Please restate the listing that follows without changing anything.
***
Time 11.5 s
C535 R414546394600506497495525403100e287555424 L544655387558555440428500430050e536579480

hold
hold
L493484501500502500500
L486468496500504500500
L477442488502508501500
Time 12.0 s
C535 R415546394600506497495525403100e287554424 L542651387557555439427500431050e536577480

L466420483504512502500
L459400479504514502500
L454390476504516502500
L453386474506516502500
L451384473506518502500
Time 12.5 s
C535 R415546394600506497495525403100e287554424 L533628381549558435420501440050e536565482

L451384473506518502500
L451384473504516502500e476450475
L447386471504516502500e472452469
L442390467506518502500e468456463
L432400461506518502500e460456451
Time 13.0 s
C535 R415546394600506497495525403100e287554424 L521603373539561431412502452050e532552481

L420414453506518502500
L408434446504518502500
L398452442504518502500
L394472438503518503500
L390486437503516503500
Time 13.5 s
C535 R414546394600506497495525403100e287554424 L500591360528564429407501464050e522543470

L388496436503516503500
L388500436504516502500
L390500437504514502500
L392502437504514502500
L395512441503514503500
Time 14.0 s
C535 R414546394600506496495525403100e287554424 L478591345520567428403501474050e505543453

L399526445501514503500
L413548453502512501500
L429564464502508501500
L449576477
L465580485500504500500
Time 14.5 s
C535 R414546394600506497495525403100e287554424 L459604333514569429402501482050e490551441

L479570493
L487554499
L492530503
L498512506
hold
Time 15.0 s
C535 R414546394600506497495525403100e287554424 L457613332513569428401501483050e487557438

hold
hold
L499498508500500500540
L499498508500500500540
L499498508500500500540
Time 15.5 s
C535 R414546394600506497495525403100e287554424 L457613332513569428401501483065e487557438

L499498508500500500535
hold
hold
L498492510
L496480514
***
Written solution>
Time 11.5 s
C535 R414546394600506497495525403100e287555424 L544655387558555440428500430050e536579480

hold
hold
L493484501500502500500
L486468496500504500500
L477442488502508501500
Time 12.0 s
C535 R415546394600506497495525403100e287554424 L542651387557555439427500431050e536577480

L466420483504512502500
L459400479504514502500
L454390476504516502500
L453386474506516502500
L451384473506518502500
Time 12.5 s
C535 R415546394600506497495525403100e287554424 L533628381549558435420501440050e536565482

L451384473506518502500
L451384473504516502500e476450475
L447386471504516502500e472452469
L442390467506518502500e468456463
L432400461506518502500e460456451
Time 13.0 s
C535 R415546394600506497495525403100e287554424 L521603373539561431412502452050e532552481

L420414453506518502500
L408434446504518502500
L398452442504518502500
L394472438503518503500
L390486437503516503500
Time 13.5 s
C535 R414546394600506497495525403100e287554424 L500591360528564429407501464050e522543470

L388496436503516503500
L388500436504516502500
L390500437504514502500
L392502437504514502500
L395512441503514503500
Time 14.0 s
C535 R414546394600506496495525403100e287554424 L478591345520567428403501474050e505543453

L399526445501514503500
L413548453502512501500
L429564464502508501500
L449576477
L465580485500504500500
Time 14.5 s
C535 R414546394600506497495525403100e287554424 L459604333514569429402501482050e490551441

L479570493
L487554499
L492530503
L498512506
hold
Time 15.0 s
C535 R414546394600506497495525403100e287554424 L457613332513569428401501483050e487557438

hold
hold
L499498508500500500540
L499498508500500500540
L499498508500500500540
Time 15.5 s
C535 R414546394600506497495525403100e287554424 L457613332513569428401501483065e487557438

L499498508500500500535
hold
hold
L498492510
L496480514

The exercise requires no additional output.